„Centrifics“ von Marina Allen: Das Besondere im Unscheinbaren
Das Folkpopalbum „Centrifics“ von Marina Allen leistet auch in krisengeschüttelten Zeiten seine Dienste.
Darf man in krisengeschüttelten Zeiten nostalgiegefärbten Folkpop spielen, den kein Wässerchen zu trüben scheint? Marina Allen darf. Die US-Amerikanerin lehnt mit ihrem zweiten Album so entspannt an Carole King, Karen Carpenter und Joni Mitchell, dass man zweimal hinhören muss, um „Centrifics“ von Marina Allen nicht als bloße Vintage-Kopie abzutun.
Dabei hat Allen erst vergangenes Jahr ihr Debütalbum „Candlepower“ veröffentlicht, mit dem die Musikerin zu einer der wichtigsten Stimmen ihrer Generation verklärt wurde. Damals hatte sich die Debütantin noch arg hippiesk gezeigt, mit psychedelisch mäandernden Einflüssen, die nicht so recht zu einem Fluss finden wollten. Allerdings hat Allen mit dem finalen Stück „Reunion“ bereits gezeigt, in welche Richtung es gehen könnte.
Für „Centrifics“ hat Marina Allen die West-Coast-Einflüsse der 60er und 70er homogenisiert
Für ihr nur anderthalb Jahre später erscheinendes zweites Album hat die Kalifornierin die West-Coast-Einflüsse der 60er und 70er homogenisiert. Es ist vor allem das Klavier, mit dem Allen ihren Sound bestimmt: hüpfende Akkorde, ein selbstbewusstes Arrangement, das geschmeidig von einem Schlagzeugbeat und unaufdringlichen Streichern flankiert wird – vielseitig und doch schnörkellos. Allens großer Pluspunkt ist ihre Stimme, die selbst in den lieblichen Momenten mit Flöten und Uhuuh-Gesang noch Bodenhaftung behält.

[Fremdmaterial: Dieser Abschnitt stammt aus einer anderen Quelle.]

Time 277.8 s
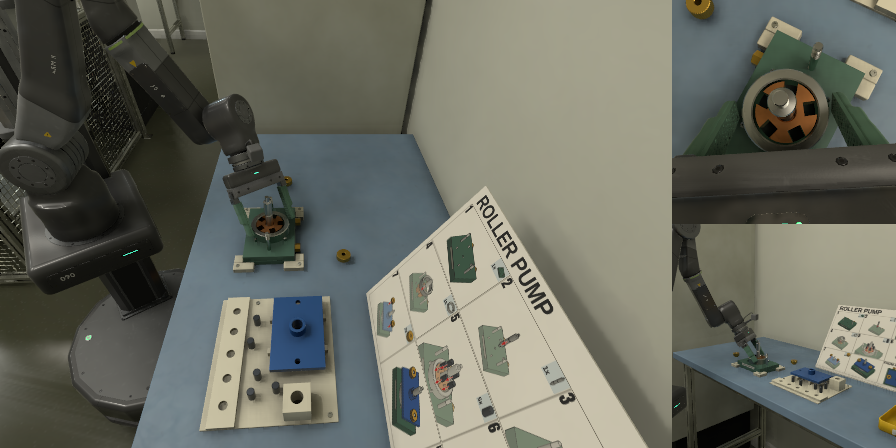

Anders als bei „Candlepower“ ist auf „Centrifics“ das Songwriting zielgerichteter. Es geht noch immer um Gefühle, um verpasste Chancen und die ewigen Sinnfragen. Aber die Musikerin verpackt ihre Texte mit literarischen und popkulturellen Referenzen, damit sie über die reine Nabelschau hinausweisen. Poetisch, witzig, klug sind ihre lyrischen Betrachtungen – das Besondere lauert im Unscheinbaren: „I’m a race driver“ singt sie in „Getting better“ und widerspricht so der verträumten Schläfrigkeit des Songs. In „Or else“ wagt sie mehr Tempo, mehr Countryfeeling, und in den Lyrics heißt es passend: „I’m the broken glass in the sole of your shoe, I’m walking me home with you.” Ein Album, das nichts an den Krisen unserer Zeit ändert, uns aber für den Kampf stärkt.